A newly disclosed vulnerability tracked as CVE-2025-55241 has been reported. The flaw, discovered by an independent researcher and disclosed in September 2025, revealed that Microsoft Entra ID, formerly Azure Active Directory (Azure AD) was vulnerable to a critical token validation issue that allowed attackers to impersonate Global Administrators across virtually any Entra ID tenant. The scope of this exploit spanned Microsoft 365, Azure resources, and connected applications, all without detection.
This vulnerability, described by experts as one of the most severe to date in Entra ID, revolved around the misuse of undocumented Actor tokens and a fundamental design flaw in the Azure AD Graph API, a legacy interface still relied upon by many Microsoft internal services.
What Are Actor Tokens?
Actor tokens are a type of JSON Web Token (JWT) issued by Microsoft’s Access Control Service. These tokens facilitate inter-service communication, primarily for Microsoft’s own applications such as Exchange Online or SharePoint.
What makes Actor tokens particularly dangerous is their invisibility: they are not governed by Conditional Access policies, lack real-time telemetry, and are never logged in the target tenant. Valid for 24 hours, these tokens carry a “trustedfordelegation” claim that allows the bearer to impersonate any user in a tenant, even a Global Admin, without that tenant’s knowledge.
Even more concerning, Actor tokens can be embedded into client-side constructed impersonation tokens, which bypass verification checks entirely. These impersonation tokens are unsigned, meaning there’s no cryptographic protection in place, and they can be presented to services like the Azure AD Graph API without challenge.
The Azure AD Graph API Flaw
The second and arguably more catastrophic failure was in the Azure AD Graph API itself. During security testing in preparation for talks at DEF CON and Black Hat, the researcher discovered that the API failed to validate the tenant ID of incoming impersonation tokens.
As a result, an attacker could:
- Use an Actor token from a controlled (lab) tenant.
- Create a token impersonating a user in another tenant.
- Submit requests to Azure AD Graph as that user.
- Access or modify data as though they were that user, including those with Global Admin privileges.
This effectively shattered tenant isolation, a foundational security assumption in multi-tenant cloud platforms.
Untraceable Access and Data Theft
One of the most interesting aspects of CVE-2025-55241 is the complete lack of telemetry:
- Actor tokens are not logged upon issuance.
- Impersonation tokens are unsigned and unverified at runtime.
- Azure AD Graph API generates no logs for read operations.
Only some written actions, such as user creation or configuration changes, might produce audit logs, and even then, they appear as if executed by legitimate Global Admins. This lack of visibility made the exploit nearly impossible to detect.
Data accessible through this flaw included:
- User profiles and personal data.
- Group memberships and roles.
- Tenant configurations and Conditional Access policies.
- Application settings and BitLocker recovery keys.
Proof of Concept and Attack Flow
The researcher’s proof of concept outlined a minimal set of prerequisites for compromise:
- A tenant ID (publicly obtainable).
- A netId (a legacy identifier present in access tokens).
With these, an attacker could impersonate any user, escalate to Global Admin, and perform reconnaissance or establish persistent access, all without alerting defenders.
A particularly effective method involved B2B trust relationships. When a user from Tenant B is invited to Tenant A, their netId is stored in Tenant A. An attacker with access to Tenant A could extract the netId and use it to impersonate the user in their home tenant (Tenant B).
With default Entra ID settings, this could be repeated exponentially across multiple tenants, including Microsoft’s own, due to guest accounts and cross-tenant relationships.

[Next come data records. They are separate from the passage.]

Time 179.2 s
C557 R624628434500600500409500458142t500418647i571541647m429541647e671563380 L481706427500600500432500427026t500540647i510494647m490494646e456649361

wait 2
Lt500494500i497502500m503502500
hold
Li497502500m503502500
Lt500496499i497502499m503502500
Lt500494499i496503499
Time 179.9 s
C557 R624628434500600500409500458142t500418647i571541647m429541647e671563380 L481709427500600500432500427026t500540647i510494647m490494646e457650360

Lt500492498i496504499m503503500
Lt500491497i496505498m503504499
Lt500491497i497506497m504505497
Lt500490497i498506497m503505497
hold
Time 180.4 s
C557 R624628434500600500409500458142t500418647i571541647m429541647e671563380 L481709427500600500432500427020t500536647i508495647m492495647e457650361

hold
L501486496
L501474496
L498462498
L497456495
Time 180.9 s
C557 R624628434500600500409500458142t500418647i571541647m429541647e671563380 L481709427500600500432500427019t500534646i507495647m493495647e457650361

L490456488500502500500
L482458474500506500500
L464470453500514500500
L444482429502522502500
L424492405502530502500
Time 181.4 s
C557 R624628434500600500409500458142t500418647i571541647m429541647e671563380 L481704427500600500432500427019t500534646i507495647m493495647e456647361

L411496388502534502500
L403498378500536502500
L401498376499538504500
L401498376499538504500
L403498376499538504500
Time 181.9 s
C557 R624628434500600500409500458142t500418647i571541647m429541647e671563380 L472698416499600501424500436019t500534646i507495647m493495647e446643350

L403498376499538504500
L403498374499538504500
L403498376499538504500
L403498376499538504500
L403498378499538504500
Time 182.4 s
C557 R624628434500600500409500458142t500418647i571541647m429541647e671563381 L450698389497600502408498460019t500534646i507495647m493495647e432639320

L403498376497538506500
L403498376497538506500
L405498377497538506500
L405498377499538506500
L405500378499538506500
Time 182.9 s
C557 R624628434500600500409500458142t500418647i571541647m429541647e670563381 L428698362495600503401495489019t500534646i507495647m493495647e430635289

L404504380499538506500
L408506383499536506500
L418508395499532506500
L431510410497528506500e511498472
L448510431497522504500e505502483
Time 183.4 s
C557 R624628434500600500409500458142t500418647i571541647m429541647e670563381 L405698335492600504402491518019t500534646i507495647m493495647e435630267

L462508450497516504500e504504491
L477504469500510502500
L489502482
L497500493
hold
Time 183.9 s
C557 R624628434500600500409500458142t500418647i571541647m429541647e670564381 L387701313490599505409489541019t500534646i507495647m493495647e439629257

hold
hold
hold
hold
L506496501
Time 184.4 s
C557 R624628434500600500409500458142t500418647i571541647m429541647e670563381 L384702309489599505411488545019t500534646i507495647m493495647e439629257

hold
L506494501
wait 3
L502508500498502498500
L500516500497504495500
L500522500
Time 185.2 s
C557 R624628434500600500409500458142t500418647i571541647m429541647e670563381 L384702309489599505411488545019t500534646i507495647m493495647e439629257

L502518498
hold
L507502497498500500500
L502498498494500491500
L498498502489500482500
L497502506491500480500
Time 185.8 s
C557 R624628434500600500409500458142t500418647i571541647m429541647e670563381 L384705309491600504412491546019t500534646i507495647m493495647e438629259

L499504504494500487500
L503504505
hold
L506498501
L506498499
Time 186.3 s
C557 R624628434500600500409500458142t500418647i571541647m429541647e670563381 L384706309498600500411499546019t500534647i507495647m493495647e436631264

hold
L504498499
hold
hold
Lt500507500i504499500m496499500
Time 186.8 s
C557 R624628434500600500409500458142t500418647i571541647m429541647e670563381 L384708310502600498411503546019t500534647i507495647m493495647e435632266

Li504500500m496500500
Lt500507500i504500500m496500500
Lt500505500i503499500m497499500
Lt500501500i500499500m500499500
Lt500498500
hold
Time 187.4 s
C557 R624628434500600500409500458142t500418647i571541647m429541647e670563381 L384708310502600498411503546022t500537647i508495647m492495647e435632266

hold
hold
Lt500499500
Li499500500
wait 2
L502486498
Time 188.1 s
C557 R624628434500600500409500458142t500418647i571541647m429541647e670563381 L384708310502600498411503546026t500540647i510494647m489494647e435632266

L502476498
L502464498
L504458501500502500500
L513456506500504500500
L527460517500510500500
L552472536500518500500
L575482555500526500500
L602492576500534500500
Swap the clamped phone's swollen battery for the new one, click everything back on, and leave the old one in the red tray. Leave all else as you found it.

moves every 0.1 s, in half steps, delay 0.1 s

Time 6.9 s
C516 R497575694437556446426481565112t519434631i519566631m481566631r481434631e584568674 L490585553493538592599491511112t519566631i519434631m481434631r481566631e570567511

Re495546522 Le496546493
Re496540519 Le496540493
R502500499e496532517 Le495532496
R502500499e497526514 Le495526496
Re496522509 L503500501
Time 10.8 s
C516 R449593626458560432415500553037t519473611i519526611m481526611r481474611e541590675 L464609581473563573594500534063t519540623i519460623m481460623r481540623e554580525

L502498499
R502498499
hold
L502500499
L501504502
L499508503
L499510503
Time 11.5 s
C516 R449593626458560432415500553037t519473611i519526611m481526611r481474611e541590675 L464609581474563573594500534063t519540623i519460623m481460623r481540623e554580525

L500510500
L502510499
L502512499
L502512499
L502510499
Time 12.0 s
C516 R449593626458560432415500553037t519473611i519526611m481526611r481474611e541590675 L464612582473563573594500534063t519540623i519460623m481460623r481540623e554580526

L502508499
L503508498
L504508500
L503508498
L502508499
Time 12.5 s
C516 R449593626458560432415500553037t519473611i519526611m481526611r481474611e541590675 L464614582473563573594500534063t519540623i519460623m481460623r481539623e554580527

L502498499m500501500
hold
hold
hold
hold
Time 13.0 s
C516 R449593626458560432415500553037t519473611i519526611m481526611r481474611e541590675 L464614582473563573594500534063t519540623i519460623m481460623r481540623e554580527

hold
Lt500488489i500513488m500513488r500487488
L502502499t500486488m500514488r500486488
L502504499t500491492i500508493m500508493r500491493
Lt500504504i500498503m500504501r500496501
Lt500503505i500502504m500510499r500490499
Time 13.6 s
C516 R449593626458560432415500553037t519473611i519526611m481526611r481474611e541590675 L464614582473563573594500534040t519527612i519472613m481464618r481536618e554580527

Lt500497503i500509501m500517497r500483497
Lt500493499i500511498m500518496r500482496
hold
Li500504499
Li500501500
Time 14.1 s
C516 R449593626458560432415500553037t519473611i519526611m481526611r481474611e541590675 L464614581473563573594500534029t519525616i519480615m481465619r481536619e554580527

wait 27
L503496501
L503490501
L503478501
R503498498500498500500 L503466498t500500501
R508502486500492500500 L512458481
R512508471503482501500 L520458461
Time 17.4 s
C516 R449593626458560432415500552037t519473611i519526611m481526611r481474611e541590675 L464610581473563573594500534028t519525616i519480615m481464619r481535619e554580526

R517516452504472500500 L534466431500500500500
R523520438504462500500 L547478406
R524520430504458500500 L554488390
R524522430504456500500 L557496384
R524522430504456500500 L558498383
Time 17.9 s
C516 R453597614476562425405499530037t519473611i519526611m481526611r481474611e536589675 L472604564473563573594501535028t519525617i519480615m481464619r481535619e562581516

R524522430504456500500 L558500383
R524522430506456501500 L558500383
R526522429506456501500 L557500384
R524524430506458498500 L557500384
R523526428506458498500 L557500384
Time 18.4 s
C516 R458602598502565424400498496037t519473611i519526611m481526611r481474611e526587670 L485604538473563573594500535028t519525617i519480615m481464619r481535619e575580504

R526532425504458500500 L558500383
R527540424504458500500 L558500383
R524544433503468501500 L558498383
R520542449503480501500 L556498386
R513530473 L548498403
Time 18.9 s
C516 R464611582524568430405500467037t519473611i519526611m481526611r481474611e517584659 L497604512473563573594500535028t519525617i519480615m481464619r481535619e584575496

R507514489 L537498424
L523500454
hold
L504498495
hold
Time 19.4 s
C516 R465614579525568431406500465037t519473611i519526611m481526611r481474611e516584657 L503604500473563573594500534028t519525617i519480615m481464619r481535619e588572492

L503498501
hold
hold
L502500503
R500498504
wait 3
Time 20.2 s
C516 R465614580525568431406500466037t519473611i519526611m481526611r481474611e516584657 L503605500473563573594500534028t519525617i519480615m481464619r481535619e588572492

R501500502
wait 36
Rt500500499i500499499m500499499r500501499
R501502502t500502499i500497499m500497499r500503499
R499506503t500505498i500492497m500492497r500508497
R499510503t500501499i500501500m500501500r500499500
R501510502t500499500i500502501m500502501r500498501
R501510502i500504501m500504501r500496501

Timeline and Microsoft’s Response
The issue was responsibly disclosed to Microsoft on July 14, 2025. Microsoft promptly opened an investigation and deployed a global fix by July 17, followed by further mitigation steps on August 6. The vulnerability was officially assigned CVE-2025-55241 on September 4, with the full technical details published on September 17.
Microsoft’s response included:
- Blocking Actor tokens from being used cross-tenant via Azure AD Graph.
- Restricting issuance of Actor tokens with Service Principal credentials.
- Declaring that no exploitation was detected, though this comes with caveats due to the exploit’s stealthy nature.
Detection and Defense
Although read operations via Azure AD Graph are unlogged, researchers developed a detection method based on anomalies in audit logs for write actions. For instance, logs showing a user’s UPN but an app’s display name (like “Exchange Online”) could indicate Actor token misuse.
A sample Kusto Query Language (KQL) detection rule filters for suspicious operations initiated by services such as SharePoint, Dynamics, or Exchange, which appear under Global Admin accounts, a telltale sign of token-based impersonation.